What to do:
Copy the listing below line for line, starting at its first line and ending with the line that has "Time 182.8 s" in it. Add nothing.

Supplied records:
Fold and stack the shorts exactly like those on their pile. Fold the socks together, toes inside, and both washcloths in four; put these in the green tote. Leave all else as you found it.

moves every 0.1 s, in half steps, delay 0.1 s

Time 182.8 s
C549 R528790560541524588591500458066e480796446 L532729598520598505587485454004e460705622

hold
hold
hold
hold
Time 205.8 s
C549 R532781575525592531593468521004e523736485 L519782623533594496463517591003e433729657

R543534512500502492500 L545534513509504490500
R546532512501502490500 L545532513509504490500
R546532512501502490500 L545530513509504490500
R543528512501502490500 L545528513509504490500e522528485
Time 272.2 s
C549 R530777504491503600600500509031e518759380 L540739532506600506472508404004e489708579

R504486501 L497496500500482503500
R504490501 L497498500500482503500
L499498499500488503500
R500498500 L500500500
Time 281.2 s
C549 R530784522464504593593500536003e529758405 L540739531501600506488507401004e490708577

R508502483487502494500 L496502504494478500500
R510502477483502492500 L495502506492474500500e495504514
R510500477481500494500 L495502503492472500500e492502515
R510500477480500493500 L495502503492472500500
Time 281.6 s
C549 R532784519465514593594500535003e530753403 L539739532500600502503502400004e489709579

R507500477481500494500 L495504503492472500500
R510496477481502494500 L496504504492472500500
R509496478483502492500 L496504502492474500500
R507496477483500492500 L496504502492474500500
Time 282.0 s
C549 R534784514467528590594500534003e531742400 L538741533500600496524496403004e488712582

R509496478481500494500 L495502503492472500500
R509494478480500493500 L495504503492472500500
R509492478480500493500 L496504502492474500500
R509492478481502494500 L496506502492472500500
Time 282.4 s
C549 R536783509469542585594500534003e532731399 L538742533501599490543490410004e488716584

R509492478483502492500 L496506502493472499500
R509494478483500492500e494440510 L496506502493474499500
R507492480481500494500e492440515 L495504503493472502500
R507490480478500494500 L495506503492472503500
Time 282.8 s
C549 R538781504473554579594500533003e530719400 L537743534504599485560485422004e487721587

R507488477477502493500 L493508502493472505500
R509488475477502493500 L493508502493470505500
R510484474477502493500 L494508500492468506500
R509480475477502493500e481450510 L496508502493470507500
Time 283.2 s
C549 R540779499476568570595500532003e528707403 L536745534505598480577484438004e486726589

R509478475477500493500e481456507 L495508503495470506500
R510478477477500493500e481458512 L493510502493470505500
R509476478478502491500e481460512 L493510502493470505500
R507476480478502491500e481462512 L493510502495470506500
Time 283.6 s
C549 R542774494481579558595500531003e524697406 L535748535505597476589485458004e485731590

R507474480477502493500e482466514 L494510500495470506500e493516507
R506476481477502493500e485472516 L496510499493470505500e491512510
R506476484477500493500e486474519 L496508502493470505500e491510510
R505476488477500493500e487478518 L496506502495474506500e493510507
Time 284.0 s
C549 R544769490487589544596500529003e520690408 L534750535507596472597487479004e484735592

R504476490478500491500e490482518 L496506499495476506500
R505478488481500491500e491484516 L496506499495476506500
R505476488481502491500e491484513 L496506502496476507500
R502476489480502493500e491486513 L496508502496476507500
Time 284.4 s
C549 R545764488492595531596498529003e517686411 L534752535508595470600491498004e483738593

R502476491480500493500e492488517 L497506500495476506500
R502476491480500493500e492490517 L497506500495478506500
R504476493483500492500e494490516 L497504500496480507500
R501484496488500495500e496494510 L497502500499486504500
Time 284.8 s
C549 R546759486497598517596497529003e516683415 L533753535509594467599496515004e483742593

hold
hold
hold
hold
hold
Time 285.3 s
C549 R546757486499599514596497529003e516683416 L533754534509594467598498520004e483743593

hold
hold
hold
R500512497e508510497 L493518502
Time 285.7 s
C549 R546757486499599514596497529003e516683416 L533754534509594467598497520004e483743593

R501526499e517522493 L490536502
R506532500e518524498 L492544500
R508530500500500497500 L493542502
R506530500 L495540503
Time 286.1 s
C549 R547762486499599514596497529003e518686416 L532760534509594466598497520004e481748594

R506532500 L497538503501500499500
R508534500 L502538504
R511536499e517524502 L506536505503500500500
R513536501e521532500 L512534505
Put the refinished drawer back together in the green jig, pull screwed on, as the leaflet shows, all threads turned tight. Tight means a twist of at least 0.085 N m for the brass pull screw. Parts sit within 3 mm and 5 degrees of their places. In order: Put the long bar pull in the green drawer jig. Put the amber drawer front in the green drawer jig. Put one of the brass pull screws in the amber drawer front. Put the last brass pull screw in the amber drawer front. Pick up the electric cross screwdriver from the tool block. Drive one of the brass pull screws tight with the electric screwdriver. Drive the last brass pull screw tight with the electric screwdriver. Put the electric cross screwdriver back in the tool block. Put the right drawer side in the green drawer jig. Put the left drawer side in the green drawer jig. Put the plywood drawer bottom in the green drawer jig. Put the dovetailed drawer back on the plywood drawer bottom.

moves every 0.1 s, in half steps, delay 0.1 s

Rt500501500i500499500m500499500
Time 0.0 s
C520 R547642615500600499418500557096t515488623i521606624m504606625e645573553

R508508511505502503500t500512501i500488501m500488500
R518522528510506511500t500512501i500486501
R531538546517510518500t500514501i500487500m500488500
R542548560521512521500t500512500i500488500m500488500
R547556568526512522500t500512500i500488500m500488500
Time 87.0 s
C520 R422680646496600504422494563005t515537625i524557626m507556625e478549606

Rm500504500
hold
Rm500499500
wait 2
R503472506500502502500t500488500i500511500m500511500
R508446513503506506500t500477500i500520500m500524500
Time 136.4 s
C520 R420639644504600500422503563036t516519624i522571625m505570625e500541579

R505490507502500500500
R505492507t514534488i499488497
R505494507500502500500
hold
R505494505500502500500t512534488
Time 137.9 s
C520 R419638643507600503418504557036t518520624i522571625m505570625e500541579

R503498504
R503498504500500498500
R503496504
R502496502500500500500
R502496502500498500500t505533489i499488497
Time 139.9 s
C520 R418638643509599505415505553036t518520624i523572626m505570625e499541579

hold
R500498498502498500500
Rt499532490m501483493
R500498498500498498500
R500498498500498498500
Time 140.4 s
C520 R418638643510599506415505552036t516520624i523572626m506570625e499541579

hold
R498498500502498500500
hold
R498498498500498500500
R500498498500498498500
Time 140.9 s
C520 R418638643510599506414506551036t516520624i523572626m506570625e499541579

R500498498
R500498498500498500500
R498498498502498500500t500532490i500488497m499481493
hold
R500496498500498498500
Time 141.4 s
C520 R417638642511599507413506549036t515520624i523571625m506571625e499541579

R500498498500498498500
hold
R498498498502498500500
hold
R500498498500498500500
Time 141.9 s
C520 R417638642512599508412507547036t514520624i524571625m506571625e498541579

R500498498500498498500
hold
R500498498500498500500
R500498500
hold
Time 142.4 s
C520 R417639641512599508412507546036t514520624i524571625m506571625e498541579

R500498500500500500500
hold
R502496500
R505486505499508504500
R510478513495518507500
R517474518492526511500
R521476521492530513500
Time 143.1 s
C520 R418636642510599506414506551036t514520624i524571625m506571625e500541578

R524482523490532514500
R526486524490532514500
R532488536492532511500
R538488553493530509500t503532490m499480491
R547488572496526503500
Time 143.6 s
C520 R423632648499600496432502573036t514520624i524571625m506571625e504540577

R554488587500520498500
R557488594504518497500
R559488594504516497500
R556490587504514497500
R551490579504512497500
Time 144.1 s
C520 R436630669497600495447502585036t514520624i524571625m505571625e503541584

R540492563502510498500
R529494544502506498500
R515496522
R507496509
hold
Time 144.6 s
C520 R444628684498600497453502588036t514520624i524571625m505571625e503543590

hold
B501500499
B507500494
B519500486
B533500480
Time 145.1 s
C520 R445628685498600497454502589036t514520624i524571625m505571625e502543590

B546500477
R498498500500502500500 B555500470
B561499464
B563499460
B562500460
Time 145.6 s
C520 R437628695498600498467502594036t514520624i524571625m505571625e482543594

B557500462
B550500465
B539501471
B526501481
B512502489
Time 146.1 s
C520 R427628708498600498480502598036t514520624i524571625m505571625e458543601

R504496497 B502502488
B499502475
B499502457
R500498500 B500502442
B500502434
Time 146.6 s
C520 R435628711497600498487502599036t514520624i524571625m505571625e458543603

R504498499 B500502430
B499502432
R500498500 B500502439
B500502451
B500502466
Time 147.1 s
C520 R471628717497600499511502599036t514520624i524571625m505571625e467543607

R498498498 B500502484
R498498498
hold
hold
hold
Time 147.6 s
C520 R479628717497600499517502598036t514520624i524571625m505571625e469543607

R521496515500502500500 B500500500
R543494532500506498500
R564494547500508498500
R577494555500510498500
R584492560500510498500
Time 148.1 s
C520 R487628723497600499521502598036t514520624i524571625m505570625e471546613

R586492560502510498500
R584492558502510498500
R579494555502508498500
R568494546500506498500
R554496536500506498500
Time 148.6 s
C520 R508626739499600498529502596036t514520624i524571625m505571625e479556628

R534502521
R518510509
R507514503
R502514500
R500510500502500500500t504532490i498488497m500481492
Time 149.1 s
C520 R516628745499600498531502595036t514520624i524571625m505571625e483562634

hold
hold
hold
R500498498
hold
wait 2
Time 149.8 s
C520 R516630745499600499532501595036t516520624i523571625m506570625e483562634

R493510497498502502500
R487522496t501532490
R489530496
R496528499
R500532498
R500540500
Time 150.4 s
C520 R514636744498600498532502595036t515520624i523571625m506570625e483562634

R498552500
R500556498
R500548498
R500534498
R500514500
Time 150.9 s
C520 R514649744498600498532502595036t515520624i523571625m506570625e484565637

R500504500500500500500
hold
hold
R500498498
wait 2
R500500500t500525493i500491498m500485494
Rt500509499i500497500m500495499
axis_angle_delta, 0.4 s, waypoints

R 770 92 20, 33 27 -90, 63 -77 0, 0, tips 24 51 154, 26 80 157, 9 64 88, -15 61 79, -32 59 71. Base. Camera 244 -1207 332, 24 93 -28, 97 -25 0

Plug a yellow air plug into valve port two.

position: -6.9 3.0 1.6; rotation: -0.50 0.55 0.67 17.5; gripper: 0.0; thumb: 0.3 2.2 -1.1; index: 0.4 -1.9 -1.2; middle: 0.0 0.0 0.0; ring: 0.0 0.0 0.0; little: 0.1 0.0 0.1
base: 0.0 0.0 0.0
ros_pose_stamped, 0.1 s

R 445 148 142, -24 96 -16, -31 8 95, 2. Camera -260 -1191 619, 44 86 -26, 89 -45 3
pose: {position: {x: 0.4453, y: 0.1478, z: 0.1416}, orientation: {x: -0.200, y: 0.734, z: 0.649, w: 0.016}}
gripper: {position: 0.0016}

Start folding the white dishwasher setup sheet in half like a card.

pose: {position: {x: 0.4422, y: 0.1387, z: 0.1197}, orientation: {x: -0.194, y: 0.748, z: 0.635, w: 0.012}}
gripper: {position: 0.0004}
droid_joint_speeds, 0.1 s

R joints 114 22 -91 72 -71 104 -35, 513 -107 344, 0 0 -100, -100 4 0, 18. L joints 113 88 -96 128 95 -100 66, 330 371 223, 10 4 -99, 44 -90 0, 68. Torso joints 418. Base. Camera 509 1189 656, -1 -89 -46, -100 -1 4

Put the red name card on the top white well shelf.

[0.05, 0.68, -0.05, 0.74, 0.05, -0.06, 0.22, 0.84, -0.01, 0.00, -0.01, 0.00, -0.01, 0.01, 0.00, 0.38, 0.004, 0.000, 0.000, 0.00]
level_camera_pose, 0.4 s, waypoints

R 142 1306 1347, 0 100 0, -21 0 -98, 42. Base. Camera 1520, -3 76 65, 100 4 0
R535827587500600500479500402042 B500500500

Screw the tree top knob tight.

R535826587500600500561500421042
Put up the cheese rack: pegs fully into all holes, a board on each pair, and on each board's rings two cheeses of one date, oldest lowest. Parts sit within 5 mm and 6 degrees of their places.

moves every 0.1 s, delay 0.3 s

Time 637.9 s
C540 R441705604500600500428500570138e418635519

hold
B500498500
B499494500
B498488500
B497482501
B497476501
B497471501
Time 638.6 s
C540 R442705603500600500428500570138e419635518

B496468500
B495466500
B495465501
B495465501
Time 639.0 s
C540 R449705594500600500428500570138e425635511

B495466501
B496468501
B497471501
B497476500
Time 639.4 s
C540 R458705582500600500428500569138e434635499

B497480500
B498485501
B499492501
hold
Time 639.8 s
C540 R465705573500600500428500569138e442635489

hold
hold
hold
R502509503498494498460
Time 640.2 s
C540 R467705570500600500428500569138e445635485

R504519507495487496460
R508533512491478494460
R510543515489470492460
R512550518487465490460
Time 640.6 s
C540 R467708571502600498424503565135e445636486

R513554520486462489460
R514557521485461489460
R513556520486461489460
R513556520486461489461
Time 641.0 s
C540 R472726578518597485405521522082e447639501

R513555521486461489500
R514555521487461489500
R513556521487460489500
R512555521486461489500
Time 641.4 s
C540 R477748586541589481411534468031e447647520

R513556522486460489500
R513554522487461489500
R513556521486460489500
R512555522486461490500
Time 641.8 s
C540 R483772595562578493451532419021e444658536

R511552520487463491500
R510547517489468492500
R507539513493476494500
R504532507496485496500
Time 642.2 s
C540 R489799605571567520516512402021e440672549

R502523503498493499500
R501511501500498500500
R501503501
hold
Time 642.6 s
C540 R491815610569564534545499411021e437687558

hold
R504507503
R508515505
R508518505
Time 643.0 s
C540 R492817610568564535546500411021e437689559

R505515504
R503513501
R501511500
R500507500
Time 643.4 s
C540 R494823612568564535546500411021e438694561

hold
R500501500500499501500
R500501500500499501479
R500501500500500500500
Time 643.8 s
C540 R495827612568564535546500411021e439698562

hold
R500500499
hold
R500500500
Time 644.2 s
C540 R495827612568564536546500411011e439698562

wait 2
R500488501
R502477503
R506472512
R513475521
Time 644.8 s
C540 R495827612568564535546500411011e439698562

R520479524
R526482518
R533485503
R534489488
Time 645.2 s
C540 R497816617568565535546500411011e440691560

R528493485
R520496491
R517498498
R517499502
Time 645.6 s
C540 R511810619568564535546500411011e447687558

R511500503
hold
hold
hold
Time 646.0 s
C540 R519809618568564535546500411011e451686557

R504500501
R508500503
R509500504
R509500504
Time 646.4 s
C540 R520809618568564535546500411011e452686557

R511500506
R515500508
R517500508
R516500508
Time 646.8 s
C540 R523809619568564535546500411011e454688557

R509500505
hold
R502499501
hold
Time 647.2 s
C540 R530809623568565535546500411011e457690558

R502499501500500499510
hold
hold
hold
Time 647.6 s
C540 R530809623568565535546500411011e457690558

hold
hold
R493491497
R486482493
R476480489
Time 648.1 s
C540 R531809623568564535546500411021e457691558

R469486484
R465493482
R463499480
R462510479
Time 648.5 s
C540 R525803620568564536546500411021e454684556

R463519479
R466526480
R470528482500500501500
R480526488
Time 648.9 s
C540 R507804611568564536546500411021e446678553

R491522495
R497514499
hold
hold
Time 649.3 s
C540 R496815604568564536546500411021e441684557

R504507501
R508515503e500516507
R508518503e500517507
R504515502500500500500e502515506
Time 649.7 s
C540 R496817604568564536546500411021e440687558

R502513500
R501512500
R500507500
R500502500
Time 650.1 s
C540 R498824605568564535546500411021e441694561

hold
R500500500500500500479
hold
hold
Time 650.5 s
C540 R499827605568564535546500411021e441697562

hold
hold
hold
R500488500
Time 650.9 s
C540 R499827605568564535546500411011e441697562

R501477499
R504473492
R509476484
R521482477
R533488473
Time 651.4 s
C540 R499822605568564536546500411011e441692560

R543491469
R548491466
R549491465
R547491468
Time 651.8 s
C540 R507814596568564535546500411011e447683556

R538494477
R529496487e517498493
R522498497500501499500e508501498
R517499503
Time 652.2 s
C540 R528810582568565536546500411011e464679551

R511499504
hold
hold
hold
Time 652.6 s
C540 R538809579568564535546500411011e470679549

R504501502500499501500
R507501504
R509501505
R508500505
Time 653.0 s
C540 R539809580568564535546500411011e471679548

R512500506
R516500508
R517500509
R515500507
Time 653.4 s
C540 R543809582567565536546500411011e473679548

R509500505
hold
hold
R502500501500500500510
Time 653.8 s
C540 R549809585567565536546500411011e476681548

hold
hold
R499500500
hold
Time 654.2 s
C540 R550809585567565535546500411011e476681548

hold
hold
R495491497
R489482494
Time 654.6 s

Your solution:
Fold and stack the shorts exactly like those on their pile. Fold the socks together, toes inside, and both washcloths in four; put these in the green tote. Leave all else as you found it.

moves every 0.1 s, in half steps, delay 0.1 s

Time 182.8 s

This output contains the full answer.